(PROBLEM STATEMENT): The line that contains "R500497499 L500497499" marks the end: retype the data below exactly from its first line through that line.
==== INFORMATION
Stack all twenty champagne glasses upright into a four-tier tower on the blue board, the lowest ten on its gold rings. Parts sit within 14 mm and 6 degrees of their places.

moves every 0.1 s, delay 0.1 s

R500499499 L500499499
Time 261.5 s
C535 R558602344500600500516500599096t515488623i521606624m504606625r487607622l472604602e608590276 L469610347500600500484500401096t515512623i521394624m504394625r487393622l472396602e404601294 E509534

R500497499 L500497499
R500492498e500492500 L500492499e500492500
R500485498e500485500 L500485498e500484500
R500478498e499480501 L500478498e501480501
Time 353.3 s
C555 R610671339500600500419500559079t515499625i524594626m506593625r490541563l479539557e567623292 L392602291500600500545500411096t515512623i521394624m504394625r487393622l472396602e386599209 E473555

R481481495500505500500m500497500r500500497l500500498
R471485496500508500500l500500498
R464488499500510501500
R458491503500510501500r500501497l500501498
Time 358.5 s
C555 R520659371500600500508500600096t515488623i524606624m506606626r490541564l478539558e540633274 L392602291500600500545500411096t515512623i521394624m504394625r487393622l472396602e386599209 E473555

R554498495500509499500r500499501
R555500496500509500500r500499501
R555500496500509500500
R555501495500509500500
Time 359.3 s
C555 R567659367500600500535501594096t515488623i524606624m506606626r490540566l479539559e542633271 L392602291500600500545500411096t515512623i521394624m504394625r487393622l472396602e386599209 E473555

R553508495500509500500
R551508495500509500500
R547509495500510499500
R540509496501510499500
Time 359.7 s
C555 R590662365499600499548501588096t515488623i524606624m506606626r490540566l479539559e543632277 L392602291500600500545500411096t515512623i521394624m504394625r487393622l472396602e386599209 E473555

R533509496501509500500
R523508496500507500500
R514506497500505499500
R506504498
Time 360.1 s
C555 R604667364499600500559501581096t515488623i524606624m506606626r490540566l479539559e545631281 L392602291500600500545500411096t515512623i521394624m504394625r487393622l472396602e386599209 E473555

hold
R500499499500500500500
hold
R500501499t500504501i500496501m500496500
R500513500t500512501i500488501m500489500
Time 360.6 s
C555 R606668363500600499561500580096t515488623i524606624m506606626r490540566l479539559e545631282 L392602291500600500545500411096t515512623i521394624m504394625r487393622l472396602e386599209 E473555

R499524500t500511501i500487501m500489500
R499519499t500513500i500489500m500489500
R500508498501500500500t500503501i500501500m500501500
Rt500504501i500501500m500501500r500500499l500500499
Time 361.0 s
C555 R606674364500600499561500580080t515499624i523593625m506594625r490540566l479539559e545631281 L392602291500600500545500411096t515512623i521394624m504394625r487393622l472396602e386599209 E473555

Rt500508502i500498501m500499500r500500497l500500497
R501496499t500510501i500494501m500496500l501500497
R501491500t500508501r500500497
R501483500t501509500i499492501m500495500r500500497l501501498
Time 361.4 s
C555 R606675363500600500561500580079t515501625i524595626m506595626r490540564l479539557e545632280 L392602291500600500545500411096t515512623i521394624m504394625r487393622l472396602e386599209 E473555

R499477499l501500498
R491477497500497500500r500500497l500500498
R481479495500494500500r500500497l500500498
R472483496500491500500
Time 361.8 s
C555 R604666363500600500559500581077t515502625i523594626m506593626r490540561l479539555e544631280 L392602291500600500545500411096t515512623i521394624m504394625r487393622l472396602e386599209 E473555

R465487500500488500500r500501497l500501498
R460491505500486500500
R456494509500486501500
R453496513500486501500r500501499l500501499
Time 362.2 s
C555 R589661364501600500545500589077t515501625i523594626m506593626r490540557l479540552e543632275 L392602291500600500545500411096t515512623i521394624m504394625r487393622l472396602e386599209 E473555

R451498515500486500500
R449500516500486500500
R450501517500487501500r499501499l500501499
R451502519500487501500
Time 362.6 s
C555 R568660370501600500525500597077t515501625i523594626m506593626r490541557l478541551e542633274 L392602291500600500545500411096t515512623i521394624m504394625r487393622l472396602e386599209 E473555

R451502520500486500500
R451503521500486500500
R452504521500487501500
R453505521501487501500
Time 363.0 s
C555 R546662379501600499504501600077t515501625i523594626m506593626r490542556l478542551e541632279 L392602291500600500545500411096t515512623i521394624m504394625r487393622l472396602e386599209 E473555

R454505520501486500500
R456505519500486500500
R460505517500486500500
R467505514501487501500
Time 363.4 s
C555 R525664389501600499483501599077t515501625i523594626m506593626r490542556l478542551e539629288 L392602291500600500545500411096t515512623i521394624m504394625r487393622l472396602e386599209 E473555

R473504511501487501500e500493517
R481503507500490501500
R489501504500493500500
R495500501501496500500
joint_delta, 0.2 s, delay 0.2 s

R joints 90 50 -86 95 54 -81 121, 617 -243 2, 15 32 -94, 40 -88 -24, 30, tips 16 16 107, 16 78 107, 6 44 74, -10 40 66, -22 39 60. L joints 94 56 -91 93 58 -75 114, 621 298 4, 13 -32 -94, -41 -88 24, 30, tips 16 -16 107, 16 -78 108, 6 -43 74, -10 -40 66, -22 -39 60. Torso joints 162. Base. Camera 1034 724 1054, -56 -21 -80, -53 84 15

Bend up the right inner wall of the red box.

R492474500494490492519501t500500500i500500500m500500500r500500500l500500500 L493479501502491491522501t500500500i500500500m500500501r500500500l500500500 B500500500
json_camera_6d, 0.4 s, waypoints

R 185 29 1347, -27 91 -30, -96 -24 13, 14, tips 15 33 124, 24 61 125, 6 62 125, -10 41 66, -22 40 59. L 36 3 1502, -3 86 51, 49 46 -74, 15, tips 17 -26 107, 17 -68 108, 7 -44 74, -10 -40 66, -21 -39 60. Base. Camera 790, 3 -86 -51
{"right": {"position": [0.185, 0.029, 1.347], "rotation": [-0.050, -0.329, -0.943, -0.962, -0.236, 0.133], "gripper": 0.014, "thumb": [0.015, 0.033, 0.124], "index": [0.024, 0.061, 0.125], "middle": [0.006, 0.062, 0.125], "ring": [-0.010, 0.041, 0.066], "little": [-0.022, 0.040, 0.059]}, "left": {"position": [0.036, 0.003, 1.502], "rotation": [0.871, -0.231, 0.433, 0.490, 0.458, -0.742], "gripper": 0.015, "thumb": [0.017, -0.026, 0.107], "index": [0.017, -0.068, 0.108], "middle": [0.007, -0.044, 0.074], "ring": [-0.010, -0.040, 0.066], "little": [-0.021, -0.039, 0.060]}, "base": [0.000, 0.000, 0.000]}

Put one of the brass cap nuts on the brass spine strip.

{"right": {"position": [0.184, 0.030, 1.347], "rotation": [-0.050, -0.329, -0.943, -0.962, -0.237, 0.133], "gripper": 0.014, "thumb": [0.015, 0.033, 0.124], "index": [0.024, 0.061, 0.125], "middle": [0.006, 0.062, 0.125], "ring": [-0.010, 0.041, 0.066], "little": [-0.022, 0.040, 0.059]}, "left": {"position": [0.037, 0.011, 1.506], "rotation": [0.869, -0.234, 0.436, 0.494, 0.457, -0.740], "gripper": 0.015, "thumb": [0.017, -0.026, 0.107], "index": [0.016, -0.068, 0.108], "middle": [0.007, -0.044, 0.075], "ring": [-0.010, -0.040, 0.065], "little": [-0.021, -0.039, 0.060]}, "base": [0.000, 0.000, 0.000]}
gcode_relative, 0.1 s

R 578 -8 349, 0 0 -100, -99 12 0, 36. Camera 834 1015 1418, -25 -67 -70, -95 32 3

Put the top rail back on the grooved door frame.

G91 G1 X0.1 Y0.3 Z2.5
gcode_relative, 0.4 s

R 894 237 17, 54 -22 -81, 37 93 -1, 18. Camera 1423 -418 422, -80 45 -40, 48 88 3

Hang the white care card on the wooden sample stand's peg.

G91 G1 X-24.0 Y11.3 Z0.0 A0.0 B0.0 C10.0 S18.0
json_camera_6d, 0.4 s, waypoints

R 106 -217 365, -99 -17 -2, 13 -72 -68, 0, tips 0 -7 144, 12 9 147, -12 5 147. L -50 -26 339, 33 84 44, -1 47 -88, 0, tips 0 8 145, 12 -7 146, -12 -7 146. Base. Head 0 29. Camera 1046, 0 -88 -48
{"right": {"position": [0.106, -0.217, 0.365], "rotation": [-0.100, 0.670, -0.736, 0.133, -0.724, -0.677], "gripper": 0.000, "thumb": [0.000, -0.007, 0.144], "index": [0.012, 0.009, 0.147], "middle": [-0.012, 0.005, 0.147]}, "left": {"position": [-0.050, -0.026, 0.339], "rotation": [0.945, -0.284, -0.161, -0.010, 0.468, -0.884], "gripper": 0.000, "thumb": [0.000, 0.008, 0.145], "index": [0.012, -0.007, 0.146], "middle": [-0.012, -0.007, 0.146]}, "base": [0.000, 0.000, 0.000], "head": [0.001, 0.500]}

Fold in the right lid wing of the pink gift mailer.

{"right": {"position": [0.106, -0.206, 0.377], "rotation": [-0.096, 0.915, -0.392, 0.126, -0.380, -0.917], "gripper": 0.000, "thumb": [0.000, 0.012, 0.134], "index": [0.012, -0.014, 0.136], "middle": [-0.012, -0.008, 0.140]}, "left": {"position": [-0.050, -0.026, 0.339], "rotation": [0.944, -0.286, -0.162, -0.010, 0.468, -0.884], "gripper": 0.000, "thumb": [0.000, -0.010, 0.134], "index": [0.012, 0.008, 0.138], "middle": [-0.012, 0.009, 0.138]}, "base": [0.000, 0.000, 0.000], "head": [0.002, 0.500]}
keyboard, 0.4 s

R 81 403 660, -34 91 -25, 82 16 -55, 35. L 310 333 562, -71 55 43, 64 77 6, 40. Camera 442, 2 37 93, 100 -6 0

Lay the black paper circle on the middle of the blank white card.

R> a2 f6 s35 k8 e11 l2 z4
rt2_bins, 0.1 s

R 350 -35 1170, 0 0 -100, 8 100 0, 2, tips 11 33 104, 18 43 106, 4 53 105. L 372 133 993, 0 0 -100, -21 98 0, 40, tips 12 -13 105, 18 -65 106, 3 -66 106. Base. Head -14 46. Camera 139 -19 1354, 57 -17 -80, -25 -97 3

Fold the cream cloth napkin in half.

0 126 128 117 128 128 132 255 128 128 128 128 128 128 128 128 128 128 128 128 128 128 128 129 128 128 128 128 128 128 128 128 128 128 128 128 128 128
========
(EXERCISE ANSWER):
Stack all twenty champagne glasses upright into a four-tier tower on the blue board, the lowest ten on its gold rings. Parts sit within 14 mm and 6 degrees of their places.

moves every 0.1 s, delay 0.1 s

R500499499 L500499499
Time 261.5 s
C535 R558602344500600500516500599096t515488623i521606624m504606625r487607622l472604602e608590276 L469610347500600500484500401096t515512623i521394624m504394625r487393622l472396602e404601294 E509534

R500497499 L500497499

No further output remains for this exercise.